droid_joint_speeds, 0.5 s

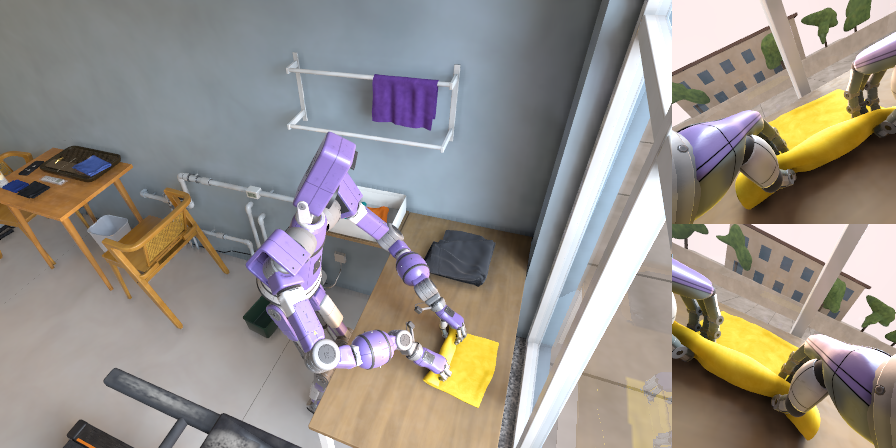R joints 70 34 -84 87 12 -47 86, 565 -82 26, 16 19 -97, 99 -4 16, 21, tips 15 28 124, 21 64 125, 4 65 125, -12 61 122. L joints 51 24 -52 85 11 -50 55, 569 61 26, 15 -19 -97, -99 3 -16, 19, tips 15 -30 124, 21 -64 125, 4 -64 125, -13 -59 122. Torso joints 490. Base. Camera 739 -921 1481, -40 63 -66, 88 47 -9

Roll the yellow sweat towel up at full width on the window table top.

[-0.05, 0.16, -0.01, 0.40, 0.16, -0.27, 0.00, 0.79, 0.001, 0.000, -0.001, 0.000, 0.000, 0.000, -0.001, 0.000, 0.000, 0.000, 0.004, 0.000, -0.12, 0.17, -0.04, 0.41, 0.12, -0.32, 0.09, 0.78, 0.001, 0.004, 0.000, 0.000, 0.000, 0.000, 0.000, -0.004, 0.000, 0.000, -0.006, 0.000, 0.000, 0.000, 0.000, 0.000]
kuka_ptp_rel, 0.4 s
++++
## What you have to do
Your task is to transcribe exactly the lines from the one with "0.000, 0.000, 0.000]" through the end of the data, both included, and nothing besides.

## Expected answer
[-0.05, 0.16, -0.01, 0.40, 0.16, -0.27, 0.00, 0.79, 0.001, 0.000, -0.001, 0.000, 0.000, 0.000, -0.001, 0.000, 0.000, 0.000, 0.004, 0.000, -0.12, 0.17, -0.04, 0.41, 0.12, -0.32, 0.09, 0.78, 0.001, 0.004, 0.000, 0.000, 0.000, 0.000, 0.000, -0.004, 0.000, 0.000, -0.006, 0.000, 0.000, 0.000, 0.000, 0.000]
kuka_ptp_rel, 0.4 s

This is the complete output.